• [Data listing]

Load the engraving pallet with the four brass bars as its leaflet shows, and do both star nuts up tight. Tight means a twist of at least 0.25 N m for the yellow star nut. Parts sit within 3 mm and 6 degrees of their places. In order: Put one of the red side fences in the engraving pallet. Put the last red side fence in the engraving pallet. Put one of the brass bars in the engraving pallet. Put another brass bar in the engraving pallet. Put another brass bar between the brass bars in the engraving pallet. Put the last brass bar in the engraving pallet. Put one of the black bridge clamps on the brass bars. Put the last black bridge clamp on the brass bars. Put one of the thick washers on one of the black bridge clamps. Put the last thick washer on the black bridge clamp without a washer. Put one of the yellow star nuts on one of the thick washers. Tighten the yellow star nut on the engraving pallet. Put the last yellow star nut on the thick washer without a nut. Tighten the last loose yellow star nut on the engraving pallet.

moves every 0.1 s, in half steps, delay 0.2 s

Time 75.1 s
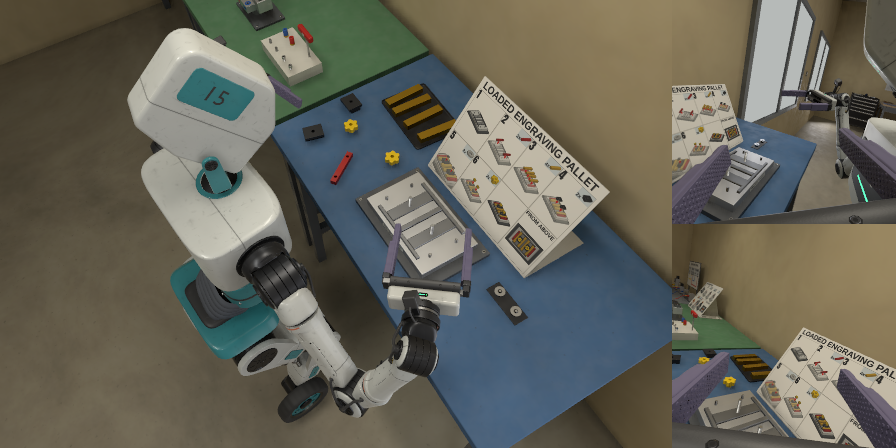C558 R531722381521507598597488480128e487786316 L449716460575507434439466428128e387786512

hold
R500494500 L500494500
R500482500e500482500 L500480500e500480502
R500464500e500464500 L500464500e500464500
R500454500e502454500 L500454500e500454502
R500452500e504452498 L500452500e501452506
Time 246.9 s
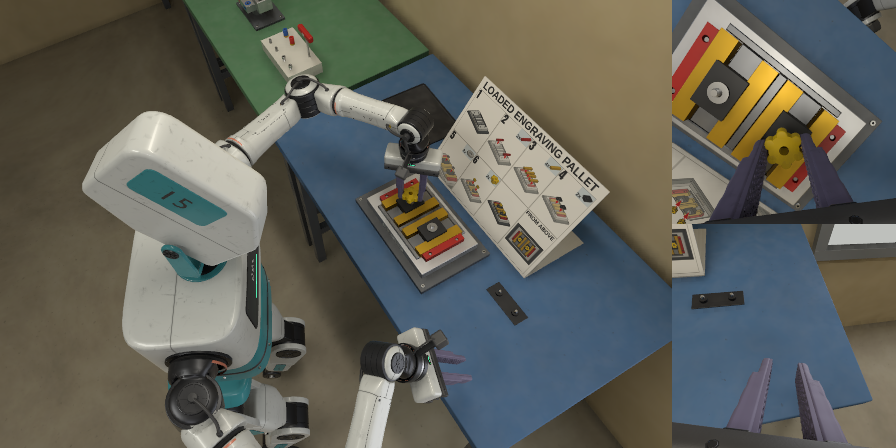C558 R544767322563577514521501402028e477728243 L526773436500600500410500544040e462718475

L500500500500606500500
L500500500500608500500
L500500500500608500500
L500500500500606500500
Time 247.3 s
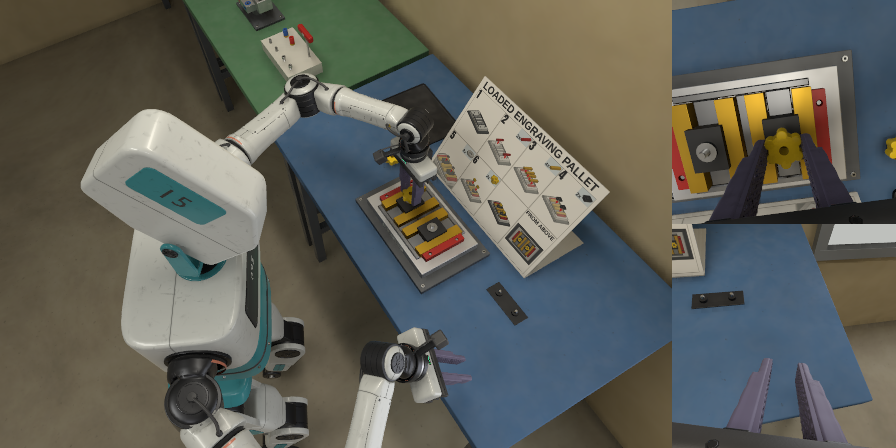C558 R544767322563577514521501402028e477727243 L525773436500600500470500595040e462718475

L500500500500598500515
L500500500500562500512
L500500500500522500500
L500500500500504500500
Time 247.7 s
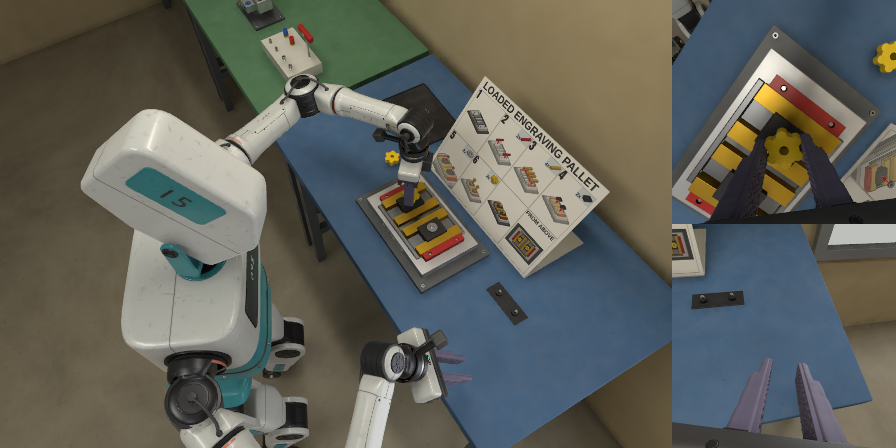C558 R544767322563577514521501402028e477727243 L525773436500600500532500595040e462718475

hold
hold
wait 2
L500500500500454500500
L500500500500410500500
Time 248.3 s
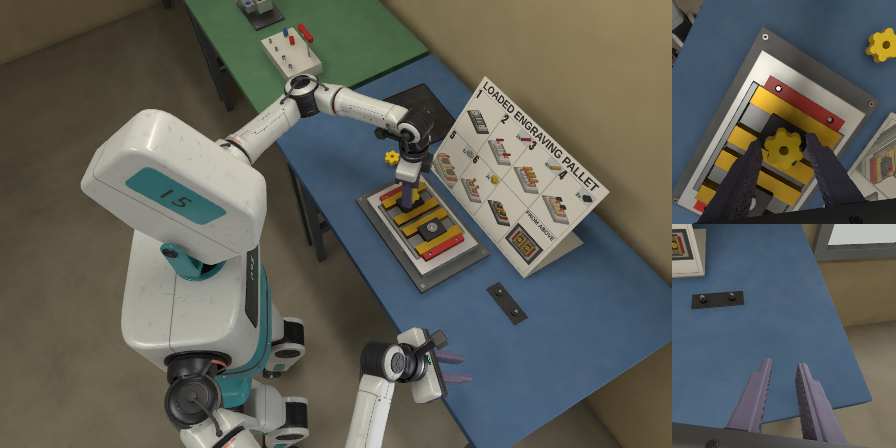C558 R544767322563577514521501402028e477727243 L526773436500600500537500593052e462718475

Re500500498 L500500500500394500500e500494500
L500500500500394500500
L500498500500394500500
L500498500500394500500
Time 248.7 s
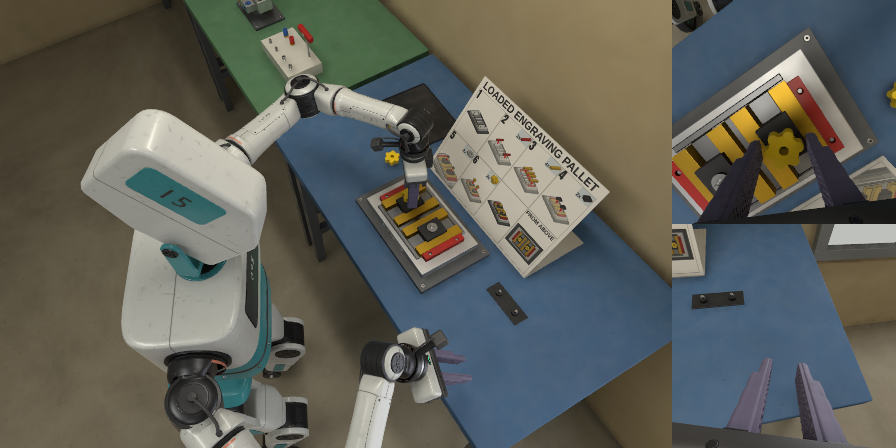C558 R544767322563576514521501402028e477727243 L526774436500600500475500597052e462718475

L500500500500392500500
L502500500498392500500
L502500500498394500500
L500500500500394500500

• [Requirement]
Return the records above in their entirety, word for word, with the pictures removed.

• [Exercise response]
Load the engraving pallet with the four brass bars as its leaflet shows, and do both star nuts up tight. Tight means a twist of at least 0.25 N m for the yellow star nut. Parts sit within 3 mm and 6 degrees of their places. In order: Put one of the red side fences in the engraving pallet. Put the last red side fence in the engraving pallet. Put one of the brass bars in the engraving pallet. Put another brass bar in the engraving pallet. Put another brass bar between the brass bars in the engraving pallet. Put the last brass bar in the engraving pallet. Put one of the black bridge clamps on the brass bars. Put the last black bridge clamp on the brass bars. Put one of the thick washers on one of the black bridge clamps. Put the last thick washer on the black bridge clamp without a washer. Put one of the yellow star nuts on one of the thick washers. Tighten the yellow star nut on the engraving pallet. Put the last yellow star nut on the thick washer without a nut. Tighten the last loose yellow star nut on the engraving pallet.

moves every 0.1 s, in half steps, delay 0.2 s

Time 75.1 s
C558 R531722381521507598597488480128e487786316 L449716460575507434439466428128e387786512

hold
R500494500 L500494500
R500482500e500482500 L500480500e500480502
R500464500e500464500 L500464500e500464500
R500454500e502454500 L500454500e500454502
R500452500e504452498 L500452500e501452506
Time 246.9 s
C558 R544767322563577514521501402028e477728243 L526773436500600500410500544040e462718475

L500500500500606500500
L500500500500608500500
L500500500500608500500
L500500500500606500500
Time 247.3 s
C558 R544767322563577514521501402028e477727243 L525773436500600500470500595040e462718475

L500500500500598500515
L500500500500562500512
L500500500500522500500
L500500500500504500500
Time 247.7 s
C558 R544767322563577514521501402028e477727243 L525773436500600500532500595040e462718475

hold
hold
wait 2
L500500500500454500500
L500500500500410500500
Time 248.3 s
C558 R544767322563577514521501402028e477727243 L526773436500600500537500593052e462718475

Re500500498 L500500500500394500500e500494500
L500500500500394500500
L500498500500394500500
L500498500500394500500
Time 248.7 s
C558 R544767322563576514521501402028e477727243 L526774436500600500475500597052e462718475

L500500500500392500500
L502500500498392500500
L502500500498394500500
L500500500500394500500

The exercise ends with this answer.